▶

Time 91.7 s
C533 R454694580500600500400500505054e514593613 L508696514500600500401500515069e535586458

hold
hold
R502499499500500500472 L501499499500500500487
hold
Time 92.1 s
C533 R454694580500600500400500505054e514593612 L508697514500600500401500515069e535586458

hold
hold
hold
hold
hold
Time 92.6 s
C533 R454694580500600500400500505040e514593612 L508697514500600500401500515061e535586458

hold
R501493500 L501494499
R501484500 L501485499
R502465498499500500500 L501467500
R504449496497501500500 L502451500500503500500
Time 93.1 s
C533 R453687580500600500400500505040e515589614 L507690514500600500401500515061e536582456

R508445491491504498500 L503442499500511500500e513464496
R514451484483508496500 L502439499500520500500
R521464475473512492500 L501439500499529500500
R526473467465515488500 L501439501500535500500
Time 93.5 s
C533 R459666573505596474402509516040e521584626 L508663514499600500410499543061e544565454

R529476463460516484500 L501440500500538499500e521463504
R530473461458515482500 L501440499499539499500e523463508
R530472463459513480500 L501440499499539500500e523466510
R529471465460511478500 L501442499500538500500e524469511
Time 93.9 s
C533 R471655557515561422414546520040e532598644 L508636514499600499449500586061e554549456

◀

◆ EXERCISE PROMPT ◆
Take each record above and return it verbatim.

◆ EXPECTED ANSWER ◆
Time 91.7 s
C533 R454694580500600500400500505054e514593613 L508696514500600500401500515069e535586458

hold
hold
R502499499500500500472 L501499499500500500487
hold
Time 92.1 s
C533 R454694580500600500400500505054e514593612 L508697514500600500401500515069e535586458

hold
hold
hold
hold
hold
Time 92.6 s
C533 R454694580500600500400500505040e514593612 L508697514500600500401500515061e535586458

hold
R501493500 L501494499
R501484500 L501485499
R502465498499500500500 L501467500
R504449496497501500500 L502451500500503500500
Time 93.1 s
C533 R453687580500600500400500505040e515589614 L507690514500600500401500515061e536582456

R508445491491504498500 L503442499500511500500e513464496
R514451484483508496500 L502439499500520500500
R521464475473512492500 L501439500499529500500
R526473467465515488500 L501439501500535500500
Time 93.5 s
C533 R459666573505596474402509516040e521584626 L508663514499600500410499543061e544565454

R529476463460516484500 L501440500500538499500e521463504
R530473461458515482500 L501440499499539499500e523463508
R530472463459513480500 L501440499499539500500e523466510
R529471465460511478500 L501442499500538500500e524469511
Time 93.9 s
C533 R471655557515561422414546520040e532598644 L508636514499600499449500586061e554549456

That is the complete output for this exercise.